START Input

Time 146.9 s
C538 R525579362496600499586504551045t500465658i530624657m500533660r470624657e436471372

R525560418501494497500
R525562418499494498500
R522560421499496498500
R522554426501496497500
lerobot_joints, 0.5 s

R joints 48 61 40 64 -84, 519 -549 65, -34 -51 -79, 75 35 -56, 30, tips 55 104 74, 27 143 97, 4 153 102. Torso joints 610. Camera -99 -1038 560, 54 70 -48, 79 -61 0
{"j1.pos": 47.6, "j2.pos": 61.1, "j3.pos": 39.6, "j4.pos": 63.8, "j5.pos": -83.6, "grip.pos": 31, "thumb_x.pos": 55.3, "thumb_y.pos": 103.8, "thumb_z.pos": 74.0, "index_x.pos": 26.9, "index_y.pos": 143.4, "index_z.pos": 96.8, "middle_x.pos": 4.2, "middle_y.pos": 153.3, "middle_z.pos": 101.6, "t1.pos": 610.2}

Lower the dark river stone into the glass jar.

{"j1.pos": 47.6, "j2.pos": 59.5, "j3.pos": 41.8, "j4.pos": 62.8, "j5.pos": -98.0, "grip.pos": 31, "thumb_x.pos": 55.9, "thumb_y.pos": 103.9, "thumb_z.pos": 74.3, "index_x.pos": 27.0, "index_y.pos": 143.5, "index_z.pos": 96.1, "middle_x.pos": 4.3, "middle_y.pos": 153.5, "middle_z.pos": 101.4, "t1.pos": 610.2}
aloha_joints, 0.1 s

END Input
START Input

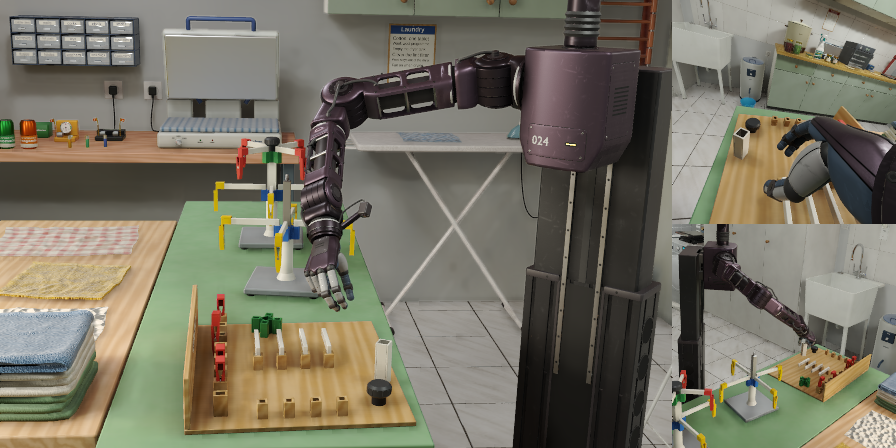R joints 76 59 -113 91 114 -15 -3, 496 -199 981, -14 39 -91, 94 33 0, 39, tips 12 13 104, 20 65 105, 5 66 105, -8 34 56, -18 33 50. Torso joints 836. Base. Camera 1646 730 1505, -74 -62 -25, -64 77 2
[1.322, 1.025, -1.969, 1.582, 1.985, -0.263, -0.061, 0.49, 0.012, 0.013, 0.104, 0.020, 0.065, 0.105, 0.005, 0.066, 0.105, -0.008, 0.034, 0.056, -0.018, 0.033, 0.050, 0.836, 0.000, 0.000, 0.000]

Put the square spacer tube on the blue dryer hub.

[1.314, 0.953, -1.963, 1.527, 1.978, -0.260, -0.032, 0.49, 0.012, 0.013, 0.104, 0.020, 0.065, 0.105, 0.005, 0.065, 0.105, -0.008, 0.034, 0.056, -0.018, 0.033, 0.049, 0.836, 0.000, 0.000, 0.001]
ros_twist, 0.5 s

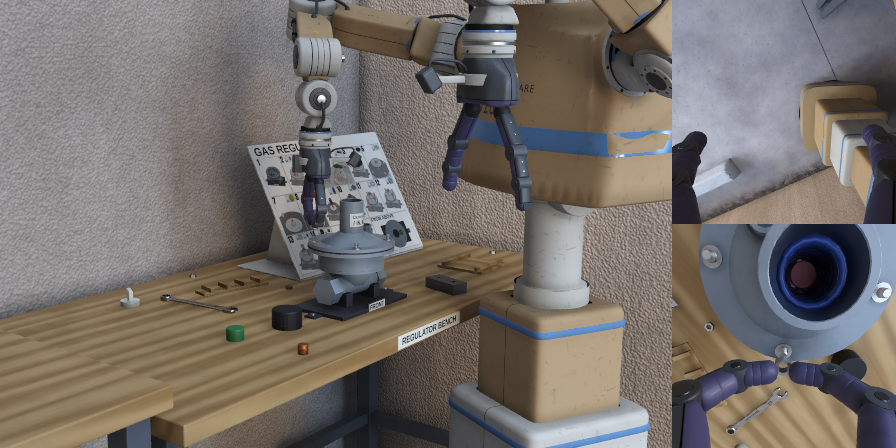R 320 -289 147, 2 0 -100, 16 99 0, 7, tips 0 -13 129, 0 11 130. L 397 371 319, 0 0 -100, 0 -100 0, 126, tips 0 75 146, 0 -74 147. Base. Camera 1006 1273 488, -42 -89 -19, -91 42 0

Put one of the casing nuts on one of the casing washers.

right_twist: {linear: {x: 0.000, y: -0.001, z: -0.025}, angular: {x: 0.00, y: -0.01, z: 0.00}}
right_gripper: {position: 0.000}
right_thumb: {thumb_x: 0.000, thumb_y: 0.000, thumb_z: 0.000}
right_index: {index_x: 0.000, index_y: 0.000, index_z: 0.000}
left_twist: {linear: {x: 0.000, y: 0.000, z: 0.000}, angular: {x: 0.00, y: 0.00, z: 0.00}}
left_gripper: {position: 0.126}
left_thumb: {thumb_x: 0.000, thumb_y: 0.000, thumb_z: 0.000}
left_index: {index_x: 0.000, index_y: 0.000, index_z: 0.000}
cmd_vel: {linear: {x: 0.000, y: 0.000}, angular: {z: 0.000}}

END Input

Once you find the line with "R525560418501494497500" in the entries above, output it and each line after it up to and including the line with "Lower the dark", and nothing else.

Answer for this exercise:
R525560418501494497500
R525562418499494498500
R522560421499496498500
R522554426501496497500
lerobot_joints, 0.5 s

R joints 48 61 40 64 -84, 519 -549 65, -34 -51 -79, 75 35 -56, 30, tips 55 104 74, 27 143 97, 4 153 102. Torso joints 610. Camera -99 -1038 560, 54 70 -48, 79 -61 0
{"j1.pos": 47.6, "j2.pos": 61.1, "j3.pos": 39.6, "j4.pos": 63.8, "j5.pos": -83.6, "grip.pos": 31, "thumb_x.pos": 55.3, "thumb_y.pos": 103.8, "thumb_z.pos": 74.0, "index_x.pos": 26.9, "index_y.pos": 143.4, "index_z.pos": 96.8, "middle_x.pos": 4.2, "middle_y.pos": 153.3, "middle_z.pos": 101.6, "t1.pos": 610.2}

Lower the dark river stone into the glass jar.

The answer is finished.